Obat emetik bebas dan dengan resep paling umum direkomendasikan untuk mengobati
mual dan muntah. Untuk pasien yang emamtuhi dosis dan anjuran minum obat oral, maka
dapat dipilihkan obat yang sesuai. Pada pasien yang tidak bisa mengonsumsi obat oral,
disarankan menggunakan obat rektal atau parenteral. Dianjurkan menggunakan obat
antiemetik tunggal pada sebagian besar kondisi, pengecualian untuk pasien yang tidak
menghasilkan respons atau yang mendapat kemoterapi emetonik kuat, dibutuhkan multi
regimen obat. Terapi mual-muntah sederhana biasanya membutuhkan terapi minimal. Obat
bebas atau obat resep pada dosis lazim efektif yang rendah sudah dapat menyembuhkan.
Penanganan mual muntah yang kompleks membutuhkan terapi obat yang bekerja kuat,
bisa lebih dari satu obat emetik. Pemberian obat antiemetik tergantung pada kondisi pasien,
apabila keluhan terdapat di saluran cerna, maka diberikan antasida atau antagonis H2 pada
dosis tunggal. Muntah akibat pengaruh kemoterapi dapat diatasi dengan pemberian
fenotiazin dan benzodiazepin. Untuk pascaoperasi dapat diberikan antagonis serotonin.
Pada mual dan muntah yang dialami ibu hamil dilakukan terapi fenotiazin,
antihistaminantikolinergik, metoklopramid, dan piridoksin (Yulinah, 2008).

2.8

Terapi Non Farmakologi

Pasien dengan keluhan ringan, mungkin berkaitan dengan konsumsi makanan dan
minuman dianjurkan untuk menghindari masuknya makanan.

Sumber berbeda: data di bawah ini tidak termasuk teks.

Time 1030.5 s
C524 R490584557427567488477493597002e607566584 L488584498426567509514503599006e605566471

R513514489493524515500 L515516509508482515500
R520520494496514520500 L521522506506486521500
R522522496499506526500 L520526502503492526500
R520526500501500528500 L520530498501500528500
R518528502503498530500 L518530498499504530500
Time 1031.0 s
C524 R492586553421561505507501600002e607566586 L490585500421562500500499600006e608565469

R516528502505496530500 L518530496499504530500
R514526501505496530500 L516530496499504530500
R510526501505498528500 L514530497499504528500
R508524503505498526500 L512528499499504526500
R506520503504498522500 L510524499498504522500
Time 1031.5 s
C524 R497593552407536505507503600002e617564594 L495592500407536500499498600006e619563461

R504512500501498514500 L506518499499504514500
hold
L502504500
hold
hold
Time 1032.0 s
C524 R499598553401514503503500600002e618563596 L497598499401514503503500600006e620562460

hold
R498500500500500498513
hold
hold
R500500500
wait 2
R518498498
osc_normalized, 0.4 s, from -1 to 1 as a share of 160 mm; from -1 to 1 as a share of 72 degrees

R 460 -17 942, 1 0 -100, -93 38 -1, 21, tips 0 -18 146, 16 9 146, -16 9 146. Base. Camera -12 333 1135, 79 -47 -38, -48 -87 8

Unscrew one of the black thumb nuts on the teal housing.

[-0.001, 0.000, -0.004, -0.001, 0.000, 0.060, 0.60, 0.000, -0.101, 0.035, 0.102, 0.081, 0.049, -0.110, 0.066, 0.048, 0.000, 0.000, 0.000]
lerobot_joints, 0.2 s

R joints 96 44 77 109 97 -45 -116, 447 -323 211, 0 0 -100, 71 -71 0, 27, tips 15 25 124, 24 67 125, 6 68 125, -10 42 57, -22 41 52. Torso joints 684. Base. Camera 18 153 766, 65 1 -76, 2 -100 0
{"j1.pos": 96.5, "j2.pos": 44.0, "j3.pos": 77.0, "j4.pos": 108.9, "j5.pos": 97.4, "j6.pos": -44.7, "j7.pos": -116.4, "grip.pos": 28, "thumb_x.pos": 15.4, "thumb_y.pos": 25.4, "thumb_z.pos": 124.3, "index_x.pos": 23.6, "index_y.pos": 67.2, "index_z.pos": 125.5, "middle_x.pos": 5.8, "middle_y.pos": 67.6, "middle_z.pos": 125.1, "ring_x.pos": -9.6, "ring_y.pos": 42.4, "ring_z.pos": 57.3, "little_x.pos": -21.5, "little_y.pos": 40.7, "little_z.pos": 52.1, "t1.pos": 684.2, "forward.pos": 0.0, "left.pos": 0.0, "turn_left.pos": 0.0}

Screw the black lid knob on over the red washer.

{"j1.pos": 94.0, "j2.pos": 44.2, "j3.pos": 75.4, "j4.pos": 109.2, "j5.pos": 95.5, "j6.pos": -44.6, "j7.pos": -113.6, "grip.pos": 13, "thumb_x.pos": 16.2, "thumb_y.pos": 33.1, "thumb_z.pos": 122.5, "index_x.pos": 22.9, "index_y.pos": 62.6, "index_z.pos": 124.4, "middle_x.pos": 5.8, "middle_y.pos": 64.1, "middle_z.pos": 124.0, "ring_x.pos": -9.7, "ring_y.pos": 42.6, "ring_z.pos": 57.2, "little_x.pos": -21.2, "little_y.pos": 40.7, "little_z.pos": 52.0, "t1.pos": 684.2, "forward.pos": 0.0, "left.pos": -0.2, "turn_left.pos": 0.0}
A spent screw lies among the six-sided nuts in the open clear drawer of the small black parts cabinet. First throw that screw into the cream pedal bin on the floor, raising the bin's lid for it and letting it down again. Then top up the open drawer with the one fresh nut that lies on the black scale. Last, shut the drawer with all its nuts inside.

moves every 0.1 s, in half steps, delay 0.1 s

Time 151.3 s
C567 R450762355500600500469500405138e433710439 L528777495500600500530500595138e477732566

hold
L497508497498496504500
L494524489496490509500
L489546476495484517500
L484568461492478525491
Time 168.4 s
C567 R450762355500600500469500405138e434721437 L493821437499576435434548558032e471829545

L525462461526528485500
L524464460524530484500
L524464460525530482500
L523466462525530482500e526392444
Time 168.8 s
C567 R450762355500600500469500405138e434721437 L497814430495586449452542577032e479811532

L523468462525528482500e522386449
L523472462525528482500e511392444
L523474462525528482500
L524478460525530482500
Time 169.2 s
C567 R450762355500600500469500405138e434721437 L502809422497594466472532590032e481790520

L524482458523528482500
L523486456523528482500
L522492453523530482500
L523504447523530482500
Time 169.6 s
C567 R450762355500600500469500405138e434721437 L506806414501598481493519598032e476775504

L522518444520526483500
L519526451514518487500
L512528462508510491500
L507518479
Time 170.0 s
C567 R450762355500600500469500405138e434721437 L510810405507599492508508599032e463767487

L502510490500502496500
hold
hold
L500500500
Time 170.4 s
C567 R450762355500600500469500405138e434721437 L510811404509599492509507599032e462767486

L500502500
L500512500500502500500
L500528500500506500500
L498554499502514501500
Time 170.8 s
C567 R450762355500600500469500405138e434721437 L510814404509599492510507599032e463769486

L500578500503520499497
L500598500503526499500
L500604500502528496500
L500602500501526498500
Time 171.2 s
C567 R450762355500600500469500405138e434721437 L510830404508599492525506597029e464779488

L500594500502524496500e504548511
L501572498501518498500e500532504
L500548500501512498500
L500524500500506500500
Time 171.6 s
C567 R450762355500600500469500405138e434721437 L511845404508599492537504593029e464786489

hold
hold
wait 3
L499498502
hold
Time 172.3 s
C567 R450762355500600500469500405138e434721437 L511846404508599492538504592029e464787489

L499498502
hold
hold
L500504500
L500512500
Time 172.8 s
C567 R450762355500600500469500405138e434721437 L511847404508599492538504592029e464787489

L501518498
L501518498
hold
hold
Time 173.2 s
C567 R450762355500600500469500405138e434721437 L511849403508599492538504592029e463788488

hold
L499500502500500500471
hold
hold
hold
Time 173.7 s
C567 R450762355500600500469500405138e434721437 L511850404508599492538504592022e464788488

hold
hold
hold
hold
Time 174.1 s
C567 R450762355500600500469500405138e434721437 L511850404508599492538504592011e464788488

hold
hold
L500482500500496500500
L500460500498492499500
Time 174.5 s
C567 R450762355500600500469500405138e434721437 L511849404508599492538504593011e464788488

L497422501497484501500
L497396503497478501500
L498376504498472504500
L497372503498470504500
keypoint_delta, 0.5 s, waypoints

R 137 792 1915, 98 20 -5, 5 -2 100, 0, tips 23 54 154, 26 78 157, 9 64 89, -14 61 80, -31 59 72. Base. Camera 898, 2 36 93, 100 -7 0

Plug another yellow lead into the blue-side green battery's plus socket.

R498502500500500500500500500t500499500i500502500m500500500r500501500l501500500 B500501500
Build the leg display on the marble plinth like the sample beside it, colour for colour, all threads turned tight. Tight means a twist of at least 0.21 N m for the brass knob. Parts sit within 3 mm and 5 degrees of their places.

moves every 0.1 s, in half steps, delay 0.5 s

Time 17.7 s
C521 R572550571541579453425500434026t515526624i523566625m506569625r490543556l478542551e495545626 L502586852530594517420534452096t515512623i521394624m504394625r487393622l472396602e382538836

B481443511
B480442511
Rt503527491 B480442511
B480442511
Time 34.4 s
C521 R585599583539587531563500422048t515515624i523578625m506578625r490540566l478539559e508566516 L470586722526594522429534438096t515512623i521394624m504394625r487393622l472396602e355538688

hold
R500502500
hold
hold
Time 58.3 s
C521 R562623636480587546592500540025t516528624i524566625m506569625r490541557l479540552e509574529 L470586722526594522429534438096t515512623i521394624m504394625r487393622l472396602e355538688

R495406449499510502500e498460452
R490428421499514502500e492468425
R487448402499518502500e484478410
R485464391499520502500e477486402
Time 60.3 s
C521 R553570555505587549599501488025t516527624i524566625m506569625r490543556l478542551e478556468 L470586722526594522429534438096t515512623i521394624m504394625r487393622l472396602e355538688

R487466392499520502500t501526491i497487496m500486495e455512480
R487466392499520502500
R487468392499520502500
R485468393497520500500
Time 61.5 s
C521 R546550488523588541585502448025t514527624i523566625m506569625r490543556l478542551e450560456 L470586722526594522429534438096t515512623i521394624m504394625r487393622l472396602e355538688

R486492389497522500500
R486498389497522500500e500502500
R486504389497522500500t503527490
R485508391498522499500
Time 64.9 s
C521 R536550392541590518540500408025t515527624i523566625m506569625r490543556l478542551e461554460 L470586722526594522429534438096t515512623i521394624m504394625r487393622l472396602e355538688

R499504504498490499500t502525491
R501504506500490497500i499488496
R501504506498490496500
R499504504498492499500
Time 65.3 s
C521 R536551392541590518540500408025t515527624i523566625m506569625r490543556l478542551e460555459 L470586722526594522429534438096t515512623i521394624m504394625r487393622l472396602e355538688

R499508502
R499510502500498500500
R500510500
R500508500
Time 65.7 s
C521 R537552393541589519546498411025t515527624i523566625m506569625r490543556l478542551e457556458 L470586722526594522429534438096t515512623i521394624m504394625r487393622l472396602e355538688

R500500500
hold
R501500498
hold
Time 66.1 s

Intervensi non farmakologi diklasifikasikan sebagai intervensi perilaku termasuk relaksasi,


biofeedback, self-hypnosis, dan distraksi kognitif. Muntah psikogenik kemungkinan dapat
diatasi dengan intervensi psikologik (Yulinah, 2008).

2.9

Saran Untuk Pasien


Beberapa tindakan pertama yang dapat dilakukan ketika pasien mengalami muntah adalah
sebagai berikut: a. Jangan panik. b. Usahakan untuk tidak makan dan minum selama 15-20
menit setelah muntah. c. Mulailah memberikan minum air putih pelan-pelan untuk
menghindari dehidrasi. Sebaiknya tidak memberikan makan terlebih dahulu. d. Hindari
pemberian susu, jus, atau makanan terutama makan yang mengiritasi lambung. e. Kompres
hangat disekitar ulu hati dapat membantu mengurangi rasa tidak enak setelah muntah. f.
Sebaiknya tidak memposisikan diri tidur terlentang setelah muntah. Hal ini untuk mencegah
respon muntah susulan dan masuknya muntahan ke dalam saluran pernapasan. g.
Sebaiknya tidak mengkonsumsi obat anti muntah tanpa anjuran dokter.

Apabila terjadi hal-hal berikut, maka pasien dianjurkan berkonsultasi dengan dokter.
Muntah terus terjadi selama 24 jam dan tidak dapat mentoleransi pemberian makan dan
minum. Muntah disertai demam dan nyeri pada perut atau berwarna kuning atau kehijauan.
Tanda-tanda dehidrasi seperti lemas, mengigau dan mengantuk.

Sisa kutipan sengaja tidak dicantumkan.